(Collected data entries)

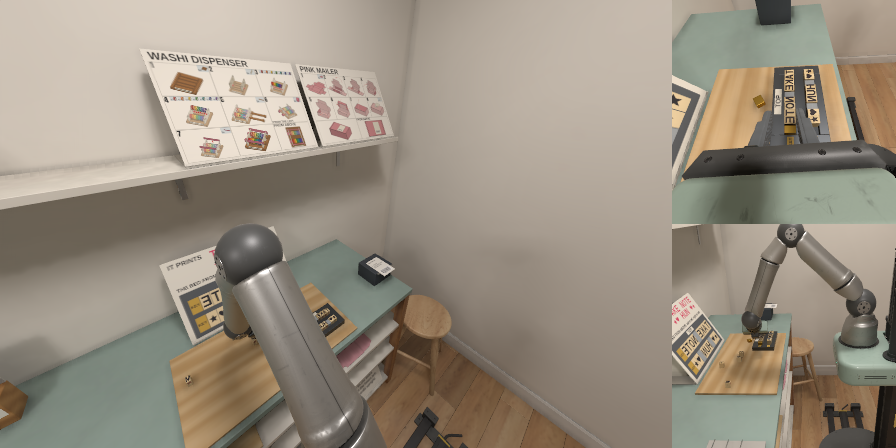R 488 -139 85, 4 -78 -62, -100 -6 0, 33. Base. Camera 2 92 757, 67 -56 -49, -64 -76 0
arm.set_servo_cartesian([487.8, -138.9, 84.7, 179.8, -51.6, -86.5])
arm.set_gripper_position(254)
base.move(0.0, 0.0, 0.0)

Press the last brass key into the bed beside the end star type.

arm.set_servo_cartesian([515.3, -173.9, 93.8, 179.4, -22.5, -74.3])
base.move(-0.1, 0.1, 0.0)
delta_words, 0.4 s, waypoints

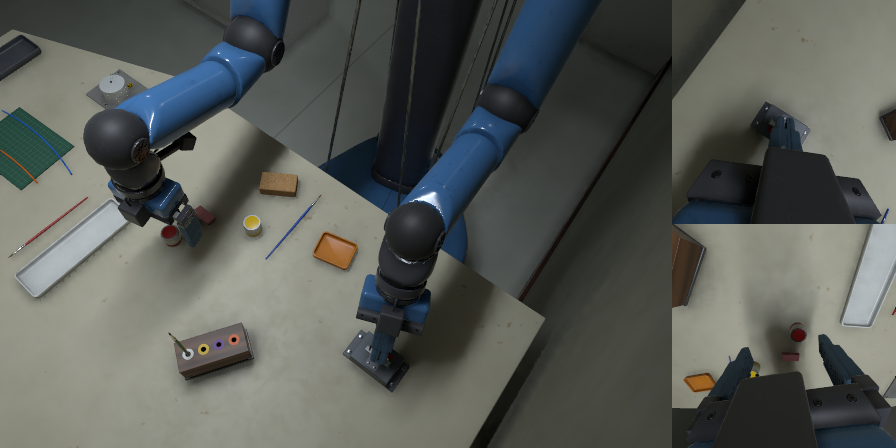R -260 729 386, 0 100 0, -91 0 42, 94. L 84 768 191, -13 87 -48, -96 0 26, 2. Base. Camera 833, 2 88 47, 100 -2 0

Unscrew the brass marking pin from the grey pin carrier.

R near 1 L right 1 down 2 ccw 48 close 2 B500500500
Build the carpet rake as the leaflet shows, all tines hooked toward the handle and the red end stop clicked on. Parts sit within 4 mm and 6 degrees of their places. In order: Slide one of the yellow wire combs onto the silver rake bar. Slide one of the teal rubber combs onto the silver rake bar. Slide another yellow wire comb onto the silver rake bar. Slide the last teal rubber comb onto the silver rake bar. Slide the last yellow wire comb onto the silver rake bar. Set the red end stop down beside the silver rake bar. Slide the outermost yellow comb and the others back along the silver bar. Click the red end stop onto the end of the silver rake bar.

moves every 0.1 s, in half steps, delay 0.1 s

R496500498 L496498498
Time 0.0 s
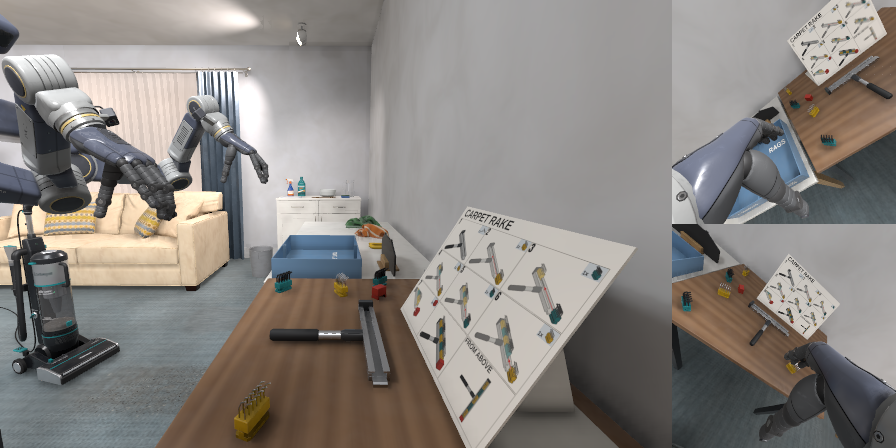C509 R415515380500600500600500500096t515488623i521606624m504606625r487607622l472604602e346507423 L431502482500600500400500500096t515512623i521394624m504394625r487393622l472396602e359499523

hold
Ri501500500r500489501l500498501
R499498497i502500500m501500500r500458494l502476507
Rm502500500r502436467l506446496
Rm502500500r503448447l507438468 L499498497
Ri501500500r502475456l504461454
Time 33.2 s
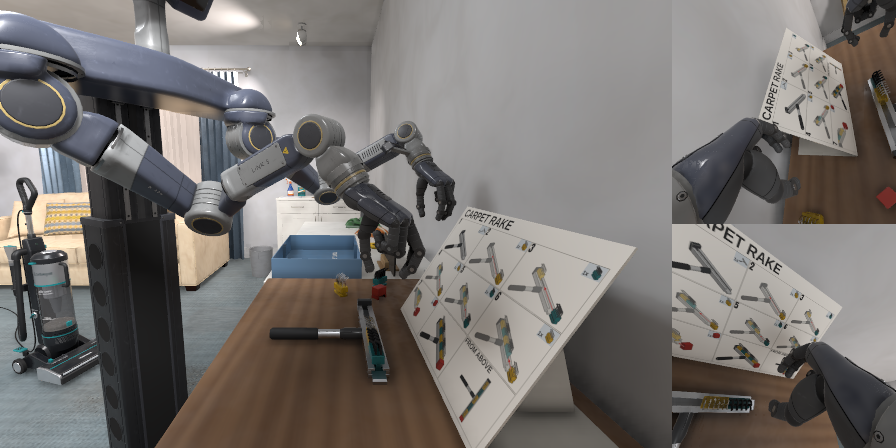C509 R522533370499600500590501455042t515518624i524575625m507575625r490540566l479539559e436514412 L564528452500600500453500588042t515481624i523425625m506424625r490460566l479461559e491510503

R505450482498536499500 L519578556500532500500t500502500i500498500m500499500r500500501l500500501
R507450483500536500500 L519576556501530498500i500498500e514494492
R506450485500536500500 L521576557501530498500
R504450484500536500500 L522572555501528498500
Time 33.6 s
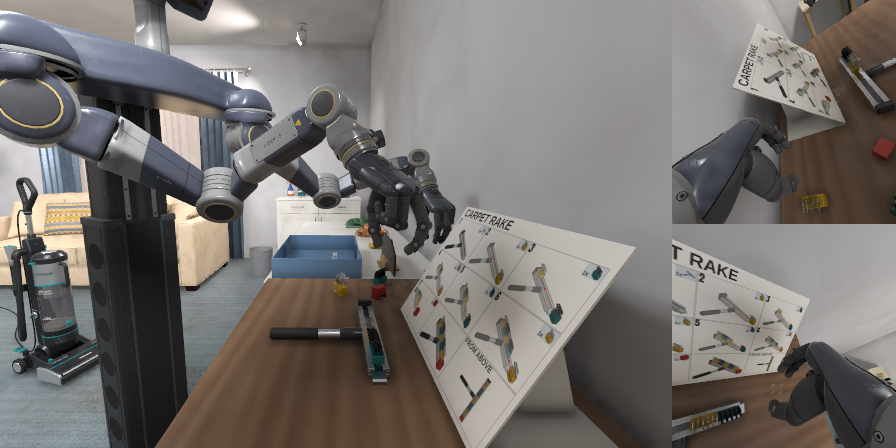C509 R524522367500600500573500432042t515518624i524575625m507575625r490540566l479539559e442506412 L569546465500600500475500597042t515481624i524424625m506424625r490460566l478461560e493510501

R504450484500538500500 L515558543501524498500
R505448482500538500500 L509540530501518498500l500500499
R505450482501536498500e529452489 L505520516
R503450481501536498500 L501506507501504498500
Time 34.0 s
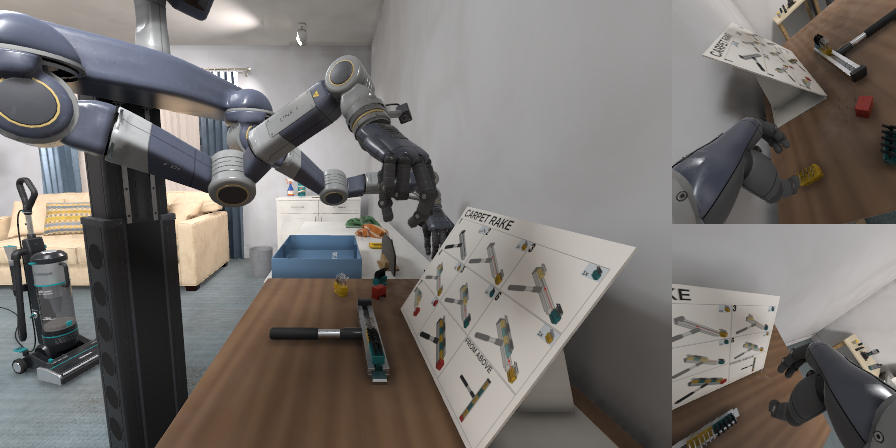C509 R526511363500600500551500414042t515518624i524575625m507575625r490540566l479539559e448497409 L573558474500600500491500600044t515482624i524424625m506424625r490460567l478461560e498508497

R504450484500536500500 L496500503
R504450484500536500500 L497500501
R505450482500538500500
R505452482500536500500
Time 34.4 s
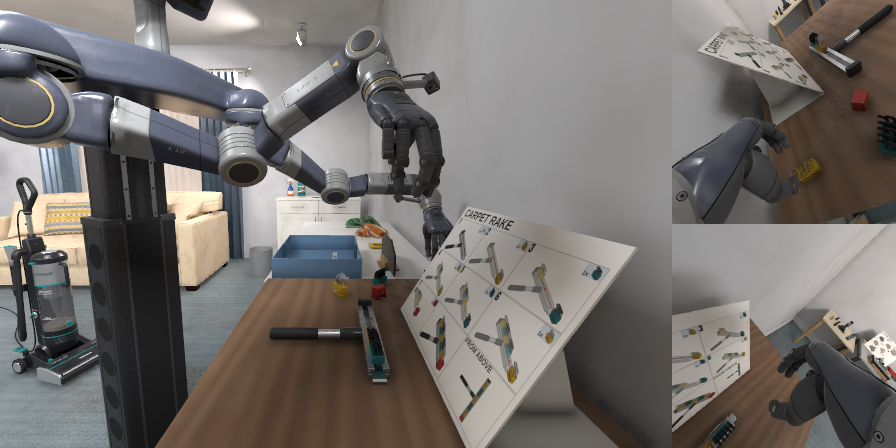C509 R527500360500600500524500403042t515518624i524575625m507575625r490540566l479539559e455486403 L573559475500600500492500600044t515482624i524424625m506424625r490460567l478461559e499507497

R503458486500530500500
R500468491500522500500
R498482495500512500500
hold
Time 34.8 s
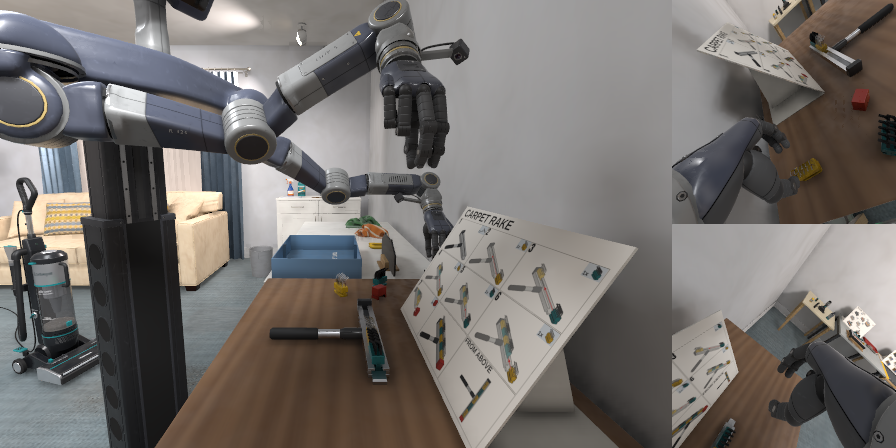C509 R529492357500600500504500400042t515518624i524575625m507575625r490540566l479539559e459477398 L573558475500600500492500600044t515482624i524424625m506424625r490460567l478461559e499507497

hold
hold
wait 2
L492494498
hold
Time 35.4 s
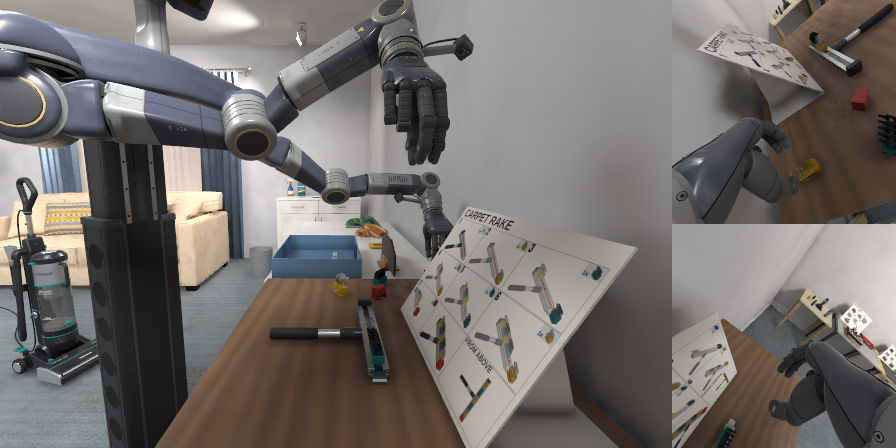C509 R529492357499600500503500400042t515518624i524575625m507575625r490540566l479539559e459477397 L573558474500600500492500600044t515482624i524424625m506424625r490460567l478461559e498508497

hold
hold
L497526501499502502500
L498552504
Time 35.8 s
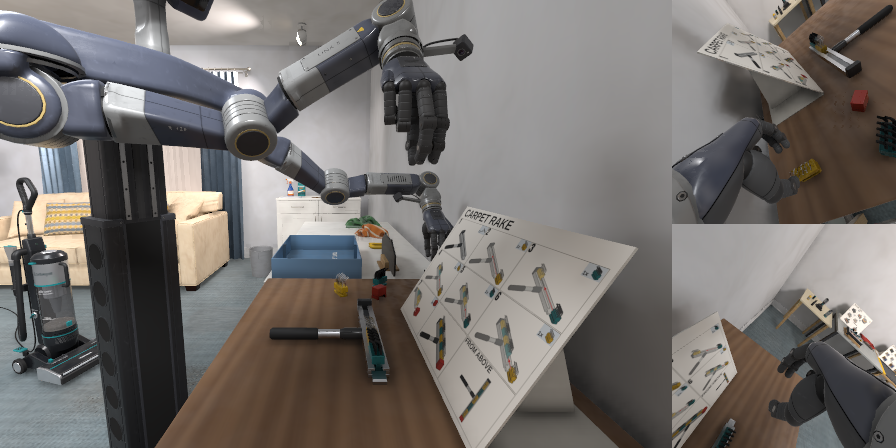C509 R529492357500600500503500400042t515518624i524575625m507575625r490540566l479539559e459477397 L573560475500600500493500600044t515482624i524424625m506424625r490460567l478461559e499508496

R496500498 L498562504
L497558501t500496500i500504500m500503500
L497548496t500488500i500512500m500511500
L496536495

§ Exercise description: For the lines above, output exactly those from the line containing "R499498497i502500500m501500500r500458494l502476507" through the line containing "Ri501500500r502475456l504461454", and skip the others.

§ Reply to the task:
R499498497i502500500m501500500r500458494l502476507
Rm502500500r502436467l506446496
Rm502500500r503448447l507438468 L499498497
Ri501500500r502475456l504461454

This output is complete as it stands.